Residence test for tax purposes and remittance basis principle


The French High Tax Court (Concil of State) ruled on the impact of the regime of the ‘remittance basis’ on the quality of resident within the meaning of the Franco-British convention.

CE 27 juillet 2012 n° 337656 et 337810, 9e et 10e s.-s., min. c/ R.

Tax treaties, when they refer to the tax convention model of the OECD, mean by ‘resident‘ of a State «(…)» any person who, under the laws of that State, who is liable to tax in that State, because of his home, his residence of its seat of management or any other criterion of a similar nature (…). “However, this expression does not include persons who are subject to tax in that State only for the income from sources in that State or capital which is located” (article 4, 1 of the model tax convention of the OECD). In this case, a person, natural or legal, is only a “resident” of a State, eligible for the benefit of tax if, conventions, it is not exempt of tax in this State but still if it is taxable on a plate that is not limited to only revenue that take their source.

It is the scope of this rule which has been the subject of commentary decision, about a physical person who, residing in the United Kingdom had not paid tax on the income in that State in respect of its foreign source income, in the case of dividends paid by companies French (CE 27 juillet 2012 n°s 337656 et 337810, Regazzacci). The Council of State has admitted that such taxpayer can be a “resident” within the meaning of the Franco-British tax convention of May 22, 1968, then in force, however as the clause of the taxation of how nuanced depending on the applicable treaty provisions.

The facts related to the case were simple. Mr Regazzacci, residing in the United Kingdom had received, in 1996, 1997 and 1998 dividends paid by three French companies. At the time of the distribution, it had been applied Franco-British tax treaty, so that the French withholding tax rate had been reduced by 25% (internal rates of the time) to 15% (reduced rate conventional) and that have tax, then attached to dividends distributed by French companies, had been refunded under deduction of the withholding of 15%.
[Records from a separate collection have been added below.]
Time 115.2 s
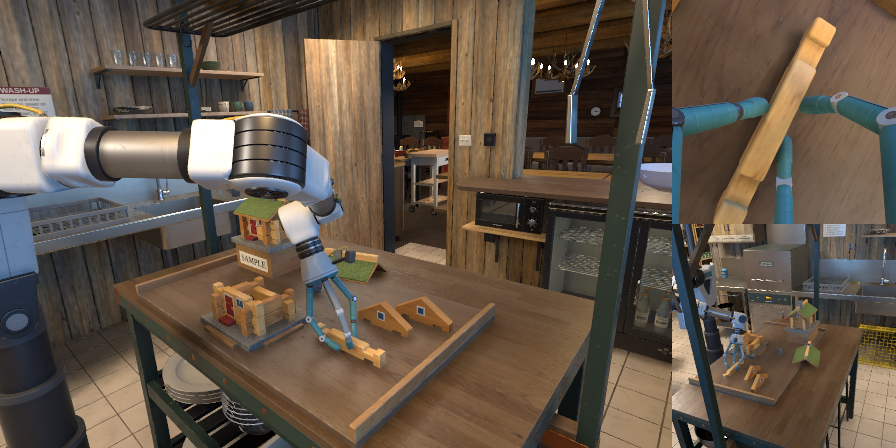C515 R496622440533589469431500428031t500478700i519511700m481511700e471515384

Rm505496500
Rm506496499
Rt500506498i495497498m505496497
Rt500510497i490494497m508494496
But, as a result of a tax audit, the administration has challenged these benefits on the basis that the taxpayer had not imposed on the United Kingdom on dividends from French companies. Indeed, he had the ‘remittance basis‘ mechanism whereby natural persons of foreign nationality residing in the United Kingdom aren’t necessarily taxable only on their UK source income and are taxed on their foreign earnings if they are repatriated or used in the United Kingdom. The administration had considered that it was not a “resident” within the meaning of the Franco-British convention in its version applicable at the time of the facts, which included, on this point, the requirements of article 4 1 of the OECD (No. 1) model. Indeed, the applicant did not have been imposed on the United Kingdom on source outside that State revenues.
The Council of State did not follow the administration; It has adopted a liberal interpretation, judging that the person concerned had the quality of ‘resident’ of the United Kingdom even though it had not actually imposed on the United Kingdom on any foreign income in respect of the years involved. Stop laying in principle that a natural person subject to tax to the United Kingdom because of his domicile, residence, place of management or any other criterion of a similar nature, is not likely to lose the quality of tax resident of the United Kingdom on the sole ground that, not having the nationality British, all or part of its foreign source income can, in application of the system of the ‘remittance basis’, not be imposed on the United Kingdom to the title of the year in which they are seen but only in respect of the year during which they are repatriated or used in the United Kingdom.
The Council of State is, indeed, that the regime of the ‘remittance basis’ is not intended to permanently exempt from UK income tax revenues from non-UK source, but simply provides no understanding that income in the bases of this tax until their repatriation or their use to the United Kingdom; Subsequently, therefore that it was established and undisputed that the applicant was well, for the years in question, subject to UK at his residence tax at United Kingdom under domestic law, the fact that the French source dividends have not imposed at the United Kingdom in respect of the year of their perception did not look at it as being subject to tax in this country for its only UK source income. It is therefore considered that the French withholding tax rate could be reduced to 15% by the Franco-British convention.

The Regazzacci decision is very interesting and, in short, fairly innovative, on the interpretation of tax treaties. One cannot, indeed, be surprised by what the State Council gives two different meanings to the same expression, that of taxability, for the application of the same tax convention but about two different conventional stipulations:
When the expression is used to determine whether a person is a “resident” of the United Kingdom, the condition is interpreted as referring to a theoretical, hypothetical tax and which may well never happen. This is a simple virtual imposition, the only condition being that it is provided by British law.
but when it comes to decide if have tax or not should be transferred, the same condition is interpreted to mean an effective tax liability to the United Kingdom in respect of dividends received.